CF89A.Robbery

It is nighttime and Joe the Elusive got into the country's main bank's safe. The safe has $n$ cells positioned in a row, each of them contains some amount of diamonds. Let's make the problem more comfortable to work with and mark the cells with positive numbers from $1$ to $n$ from the left to the right.

Unfortunately, Joe didn't switch the last security system off. On the plus side, he knows the way it works.
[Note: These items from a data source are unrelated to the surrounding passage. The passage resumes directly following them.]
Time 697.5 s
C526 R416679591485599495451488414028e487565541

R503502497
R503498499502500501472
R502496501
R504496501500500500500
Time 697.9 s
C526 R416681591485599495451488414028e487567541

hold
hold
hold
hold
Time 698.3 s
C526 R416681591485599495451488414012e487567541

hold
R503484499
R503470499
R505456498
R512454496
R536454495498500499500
Every minute the security system calculates the total amount of diamonds for each two adjacent cells (for the cells between whose numbers difference equals $1$ ). As a result of this check we get an $n-1$ sums. If at least one of the sums differs from the corresponding sum received during the previous check, then the security system is triggered.
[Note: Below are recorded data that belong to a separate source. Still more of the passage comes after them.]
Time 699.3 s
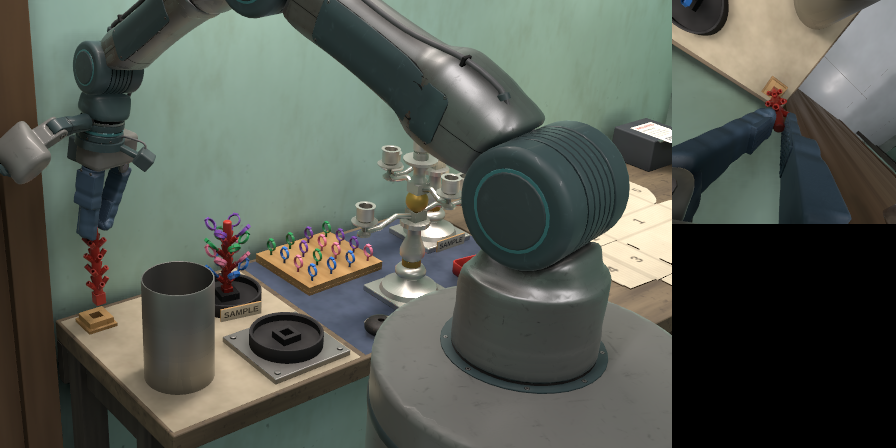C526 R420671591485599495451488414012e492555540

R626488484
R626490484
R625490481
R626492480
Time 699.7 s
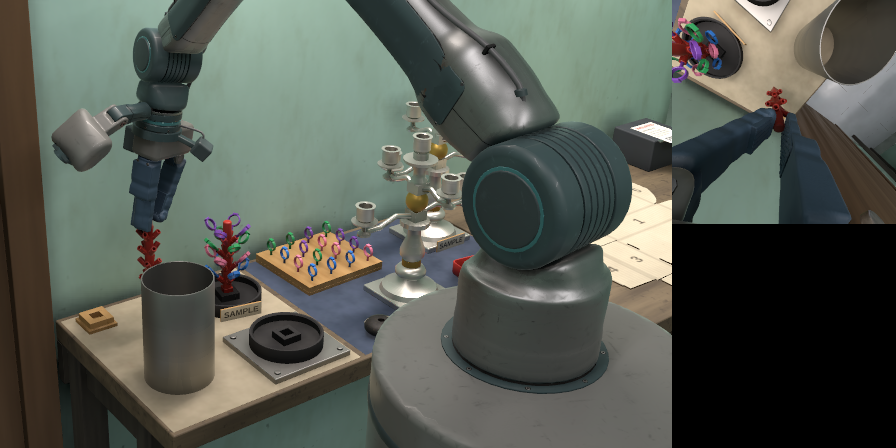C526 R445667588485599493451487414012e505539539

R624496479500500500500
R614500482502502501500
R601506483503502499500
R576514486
Joe can move the diamonds from one cell to another between the security system's checks. He manages to move them no more than $m$ times between two checks. One of the three following operations is regarded as moving a diamond: moving a diamond from any cell to any other one, moving a diamond from any cell to Joe's pocket, moving a diamond from Joe's pocket to any cell. Initially Joe's pocket is empty, and it can carry an unlimited amount of diamonds. It is considered that before all Joe's actions the system performs at least one check.

In the morning the bank employees will come, which is why Joe has to leave the bank before that moment. Joe has only $k$ minutes left before morning, and on each of these $k$ minutes he can perform no more than $m$ operations. All that remains in Joe's pocket, is considered his loot.

Calculate the largest amount of diamonds Joe can carry with him. Don't forget that the security system shouldn't be triggered (even after Joe leaves the bank) and Joe should leave before morning.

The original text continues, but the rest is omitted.